Une commission de sécurité a été réalisée en janvier 2017 dans le restaurant. Cependant, aucun retour n'a été fait au restaurateur pendant toute cette période, aucun rapport ni prescription ne lui ont été transmis, indique-t-il. "J'aurais presque pu oublier", ajoute l'intéressé. "Evidemment d'éventuels travaux ont été évoqués oralement", souligne Frédéric Spielman. Des travaux qu'il déclare avoir réalisés depuis, sans attendre un quelconque retour. Il appuie également le fait que ces travaux n'auront dans tous les cas pas pu faire l'objet d'une fermeture.

Un arrêté "illégal et injuste"

Lorsque l'arrêté municipal de fermeture immédiate tombe, Frédéric Spielman tombe des nues. D'autant qu'ils lui reprochent "une histoire de gaz", pourtant déjà signalée lors de la commission de sécurité de 2013. "Cela prouve bien l'incohérence de la mairie, qui n'a même pas pris acte des faits pour la nouvelle commission".

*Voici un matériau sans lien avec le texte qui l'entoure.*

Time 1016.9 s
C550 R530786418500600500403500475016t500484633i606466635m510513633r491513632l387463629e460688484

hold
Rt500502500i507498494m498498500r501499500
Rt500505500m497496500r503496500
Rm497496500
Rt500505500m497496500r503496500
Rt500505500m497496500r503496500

Suite à l'arrêté, l'établissement a dû fermer ses portes en l'espace de seulement dix jours. Or son avocat, Me Michel Lagourgue, affirme que la mairie aurait pu demander un délai d'au moins un mois. "Cela m'aurait permis de réaliser les travaux demandés et de ne pas en arriver là". En effet, les mois d'avril et mai sont très importants pour les professionnels du tourisme. Cela permet de palier le mois de juin beaucoup plus creux.

C'est tout un domaine qui s'effondre

Au-delà d'un restaurant de perdu, c'est tout un domaine qui part à vau-l'eau. En plus d'être restaurateur, Frédéric Spielman est avant tout producteur de bananes. Une production qu'il a vue partir en fumée après le passage de la tempête tropicale Fakir. Il espérait pourtant pouvoir la continuer. "Je n'ai pas encore annoncé la nouvelle à ma fille, qui est partie en métropole pour étudier les spécificités de l'agriculture pour pouvoir reprendre le domaine".

"Je ne roulais déjà pas sur l'or, j'aurais voulu me battre mais il était plus favorable pour moi de déposer le bilan", confie-t-il. Contraint de liquider son affaire, Frédéric Spielman ne compte pas baisser totalement les bras. "On va demander des dommages et intérêts à la mairie, il va falloir qu'ils se réveillent". Cela fait un mois que les derniers documents ont été transmis à la municipalité de Sainte-Rose, mais il n'a pas eu encore le moindre retour de leur part.

Le maire de Sainte-Rose consterné revendique

"Je n'ai fait qu'exécuter la demande du Préfet", déclare fermement Michel Vergoz, le maire de Sainte-Rose et membre de la commission de sécurité. "Cela fait 3 fois que les commissions passent, depuis 2013 on lui communique, vous pensez réellement qu'il est possible de ne pas avoir de compte-rendu suite à une commission de sécurité". "Je le reçois comme un ami et au final il me prend pour son persécuteur, je lui tends la main et il me la mord". Lorsqu'il lui a parlé de ces courriers non reçus, il aurait avoué en tête à tête :"c'est peut-être les lettres recommandées que je n'ai jamais ouvertes".

Selon le maire, Frédéric Spielman est un homme qui a déjà eu mille problèmes, notamment convoqué aux Prud'hommes. "C'est une personne que j'aime beaucoup, je le reçois dans mon bureau, je tente de l'aider car il a une belle infrastructure dans les mains et il annonce qu'il souhaite attaquer l'arrêté? Très bien, mais il pousse le bouchon trop loin". Plusieurs fois, il lui a demandé de chiffrer les travaux d'insécurité de son établissement, il en a été incapable.